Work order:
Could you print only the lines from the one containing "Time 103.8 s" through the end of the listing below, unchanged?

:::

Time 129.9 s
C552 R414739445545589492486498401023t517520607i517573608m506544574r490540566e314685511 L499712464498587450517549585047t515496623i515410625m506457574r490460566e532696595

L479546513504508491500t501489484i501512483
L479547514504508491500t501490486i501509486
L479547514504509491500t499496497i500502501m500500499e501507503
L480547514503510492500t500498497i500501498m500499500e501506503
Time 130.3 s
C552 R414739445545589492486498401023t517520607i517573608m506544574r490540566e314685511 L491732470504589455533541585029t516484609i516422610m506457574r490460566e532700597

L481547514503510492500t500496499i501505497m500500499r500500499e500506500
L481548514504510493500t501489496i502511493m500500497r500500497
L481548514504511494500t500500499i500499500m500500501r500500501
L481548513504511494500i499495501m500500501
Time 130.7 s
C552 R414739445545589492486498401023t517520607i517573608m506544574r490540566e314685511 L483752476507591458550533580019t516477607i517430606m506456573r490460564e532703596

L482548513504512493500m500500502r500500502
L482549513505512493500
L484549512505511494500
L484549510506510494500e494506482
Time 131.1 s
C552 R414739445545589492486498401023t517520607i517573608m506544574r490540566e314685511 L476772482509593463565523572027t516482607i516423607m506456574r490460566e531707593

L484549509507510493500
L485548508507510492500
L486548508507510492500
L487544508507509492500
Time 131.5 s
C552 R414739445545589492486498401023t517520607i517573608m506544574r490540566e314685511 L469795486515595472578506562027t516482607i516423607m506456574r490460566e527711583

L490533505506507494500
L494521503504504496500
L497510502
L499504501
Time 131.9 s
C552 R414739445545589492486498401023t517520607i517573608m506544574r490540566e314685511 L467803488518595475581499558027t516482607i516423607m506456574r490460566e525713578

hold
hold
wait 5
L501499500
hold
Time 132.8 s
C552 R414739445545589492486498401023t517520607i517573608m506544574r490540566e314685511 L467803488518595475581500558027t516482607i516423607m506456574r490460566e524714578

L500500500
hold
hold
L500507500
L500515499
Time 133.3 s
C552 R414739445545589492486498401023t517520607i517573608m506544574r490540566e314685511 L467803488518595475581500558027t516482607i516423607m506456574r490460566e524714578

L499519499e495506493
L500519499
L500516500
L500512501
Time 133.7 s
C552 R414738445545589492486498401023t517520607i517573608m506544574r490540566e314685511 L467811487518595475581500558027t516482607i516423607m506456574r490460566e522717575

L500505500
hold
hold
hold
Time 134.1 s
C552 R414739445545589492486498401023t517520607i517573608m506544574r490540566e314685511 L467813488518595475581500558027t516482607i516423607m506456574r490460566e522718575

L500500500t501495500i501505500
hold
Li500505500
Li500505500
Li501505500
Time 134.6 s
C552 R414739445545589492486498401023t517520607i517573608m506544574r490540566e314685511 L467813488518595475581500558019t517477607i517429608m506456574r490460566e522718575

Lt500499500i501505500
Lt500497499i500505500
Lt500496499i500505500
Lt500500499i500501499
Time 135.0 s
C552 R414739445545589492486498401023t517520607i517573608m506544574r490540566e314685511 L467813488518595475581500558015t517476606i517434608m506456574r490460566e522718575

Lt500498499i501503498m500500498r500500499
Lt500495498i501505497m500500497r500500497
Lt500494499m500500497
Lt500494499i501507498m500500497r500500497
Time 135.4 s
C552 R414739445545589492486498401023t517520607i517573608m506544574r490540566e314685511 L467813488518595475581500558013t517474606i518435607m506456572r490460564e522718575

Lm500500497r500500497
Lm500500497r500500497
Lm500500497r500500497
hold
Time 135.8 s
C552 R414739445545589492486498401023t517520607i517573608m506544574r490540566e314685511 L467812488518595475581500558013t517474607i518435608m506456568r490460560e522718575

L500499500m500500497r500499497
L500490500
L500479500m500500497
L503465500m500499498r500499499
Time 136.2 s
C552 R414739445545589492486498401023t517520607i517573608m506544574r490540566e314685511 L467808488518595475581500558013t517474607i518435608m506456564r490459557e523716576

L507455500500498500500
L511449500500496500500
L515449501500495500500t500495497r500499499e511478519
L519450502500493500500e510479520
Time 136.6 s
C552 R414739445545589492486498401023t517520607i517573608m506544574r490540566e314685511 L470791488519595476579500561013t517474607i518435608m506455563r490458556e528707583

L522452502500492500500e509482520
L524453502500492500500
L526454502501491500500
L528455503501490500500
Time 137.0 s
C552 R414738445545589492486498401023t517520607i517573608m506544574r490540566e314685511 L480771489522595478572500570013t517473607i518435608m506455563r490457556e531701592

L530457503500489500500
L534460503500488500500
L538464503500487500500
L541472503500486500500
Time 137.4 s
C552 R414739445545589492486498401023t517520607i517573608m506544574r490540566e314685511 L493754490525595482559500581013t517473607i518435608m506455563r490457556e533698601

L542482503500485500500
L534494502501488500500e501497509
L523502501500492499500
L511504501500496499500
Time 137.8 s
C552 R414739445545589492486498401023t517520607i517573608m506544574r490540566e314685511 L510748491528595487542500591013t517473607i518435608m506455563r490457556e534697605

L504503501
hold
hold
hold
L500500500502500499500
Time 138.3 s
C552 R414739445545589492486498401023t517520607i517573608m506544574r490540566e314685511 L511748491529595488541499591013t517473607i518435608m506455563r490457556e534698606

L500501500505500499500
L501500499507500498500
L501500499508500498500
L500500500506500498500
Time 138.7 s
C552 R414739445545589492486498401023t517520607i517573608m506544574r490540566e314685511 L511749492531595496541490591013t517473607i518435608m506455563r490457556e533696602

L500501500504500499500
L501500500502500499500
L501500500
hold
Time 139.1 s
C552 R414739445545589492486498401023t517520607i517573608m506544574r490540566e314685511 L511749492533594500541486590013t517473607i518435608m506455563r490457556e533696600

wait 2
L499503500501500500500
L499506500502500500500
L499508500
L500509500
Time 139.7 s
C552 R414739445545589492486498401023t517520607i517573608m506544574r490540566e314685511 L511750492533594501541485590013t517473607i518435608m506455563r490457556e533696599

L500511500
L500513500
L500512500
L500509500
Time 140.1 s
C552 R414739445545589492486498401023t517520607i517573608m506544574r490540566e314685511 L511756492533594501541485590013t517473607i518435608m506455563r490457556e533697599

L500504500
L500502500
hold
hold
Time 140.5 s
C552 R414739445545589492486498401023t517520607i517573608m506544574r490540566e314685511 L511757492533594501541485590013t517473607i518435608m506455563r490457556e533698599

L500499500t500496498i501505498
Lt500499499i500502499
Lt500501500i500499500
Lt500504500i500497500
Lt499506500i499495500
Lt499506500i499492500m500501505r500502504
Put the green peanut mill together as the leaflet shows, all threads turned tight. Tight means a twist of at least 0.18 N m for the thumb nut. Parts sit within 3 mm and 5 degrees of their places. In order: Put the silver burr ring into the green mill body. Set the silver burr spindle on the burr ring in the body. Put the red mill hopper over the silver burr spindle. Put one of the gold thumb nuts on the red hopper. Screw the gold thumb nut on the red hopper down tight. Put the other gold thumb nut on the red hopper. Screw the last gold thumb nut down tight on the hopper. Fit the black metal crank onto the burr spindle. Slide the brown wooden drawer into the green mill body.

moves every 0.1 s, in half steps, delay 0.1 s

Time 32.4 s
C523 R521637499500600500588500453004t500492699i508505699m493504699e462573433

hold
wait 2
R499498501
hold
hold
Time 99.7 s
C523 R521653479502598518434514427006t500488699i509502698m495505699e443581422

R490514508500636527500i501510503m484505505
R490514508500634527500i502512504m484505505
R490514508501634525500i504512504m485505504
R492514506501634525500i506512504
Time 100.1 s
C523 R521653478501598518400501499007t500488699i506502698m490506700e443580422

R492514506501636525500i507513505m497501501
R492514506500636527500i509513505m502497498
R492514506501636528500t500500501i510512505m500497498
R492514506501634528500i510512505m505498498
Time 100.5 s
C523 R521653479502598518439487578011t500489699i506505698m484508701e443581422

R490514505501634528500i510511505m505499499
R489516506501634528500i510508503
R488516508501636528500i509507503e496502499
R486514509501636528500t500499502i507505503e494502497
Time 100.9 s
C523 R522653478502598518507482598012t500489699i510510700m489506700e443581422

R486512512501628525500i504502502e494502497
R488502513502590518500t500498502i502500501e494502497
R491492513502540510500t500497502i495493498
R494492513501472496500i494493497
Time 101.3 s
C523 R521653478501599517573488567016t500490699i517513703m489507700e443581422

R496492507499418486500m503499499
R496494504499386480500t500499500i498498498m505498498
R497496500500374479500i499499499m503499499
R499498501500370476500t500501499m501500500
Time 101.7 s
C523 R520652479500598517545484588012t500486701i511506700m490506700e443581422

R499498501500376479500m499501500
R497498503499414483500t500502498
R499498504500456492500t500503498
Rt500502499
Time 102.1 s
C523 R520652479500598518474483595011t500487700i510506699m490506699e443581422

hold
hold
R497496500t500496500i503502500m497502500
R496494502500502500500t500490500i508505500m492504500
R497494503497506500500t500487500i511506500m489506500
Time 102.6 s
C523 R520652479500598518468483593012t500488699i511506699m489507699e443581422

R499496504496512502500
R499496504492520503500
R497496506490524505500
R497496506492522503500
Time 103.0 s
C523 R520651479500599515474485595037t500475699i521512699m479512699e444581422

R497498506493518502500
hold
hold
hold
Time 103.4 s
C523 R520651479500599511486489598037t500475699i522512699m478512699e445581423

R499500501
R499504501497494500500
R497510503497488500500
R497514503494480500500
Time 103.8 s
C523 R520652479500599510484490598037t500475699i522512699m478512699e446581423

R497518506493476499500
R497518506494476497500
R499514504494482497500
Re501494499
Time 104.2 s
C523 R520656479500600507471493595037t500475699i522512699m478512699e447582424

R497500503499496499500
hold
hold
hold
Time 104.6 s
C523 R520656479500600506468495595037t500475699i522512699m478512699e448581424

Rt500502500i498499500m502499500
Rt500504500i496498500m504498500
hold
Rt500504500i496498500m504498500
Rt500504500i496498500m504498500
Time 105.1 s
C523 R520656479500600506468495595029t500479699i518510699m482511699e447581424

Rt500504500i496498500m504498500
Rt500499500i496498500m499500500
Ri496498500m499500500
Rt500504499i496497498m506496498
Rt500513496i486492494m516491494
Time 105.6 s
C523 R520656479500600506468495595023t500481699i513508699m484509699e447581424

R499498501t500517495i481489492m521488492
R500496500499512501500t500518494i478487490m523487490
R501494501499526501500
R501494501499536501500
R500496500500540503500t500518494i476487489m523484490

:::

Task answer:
Time 103.8 s
C523 R520652479500599510484490598037t500475699i522512699m478512699e446581423

R497518506493476499500
R497518506494476497500
R499514504494482497500
Re501494499
Time 104.2 s
C523 R520656479500600507471493595037t500475699i522512699m478512699e447582424

R497500503499496499500
hold
hold
hold
Time 104.6 s
C523 R520656479500600506468495595037t500475699i522512699m478512699e448581424

Rt500502500i498499500m502499500
Rt500504500i496498500m504498500
hold
Rt500504500i496498500m504498500
Rt500504500i496498500m504498500
Time 105.1 s
C523 R520656479500600506468495595029t500479699i518510699m482511699e447581424

Rt500504500i496498500m504498500
Rt500499500i496498500m499500500
Ri496498500m499500500
Rt500504499i496497498m506496498
Rt500513496i486492494m516491494
Time 105.6 s
C523 R520656479500600506468495595023t500481699i513508699m484509699e447581424

R499498501t500517495i481489492m521488492
R500496500499512501500t500518494i478487490m523487490
R501494501499526501500
R501494501499536501500
R500496500500540503500t500518494i476487489m523484490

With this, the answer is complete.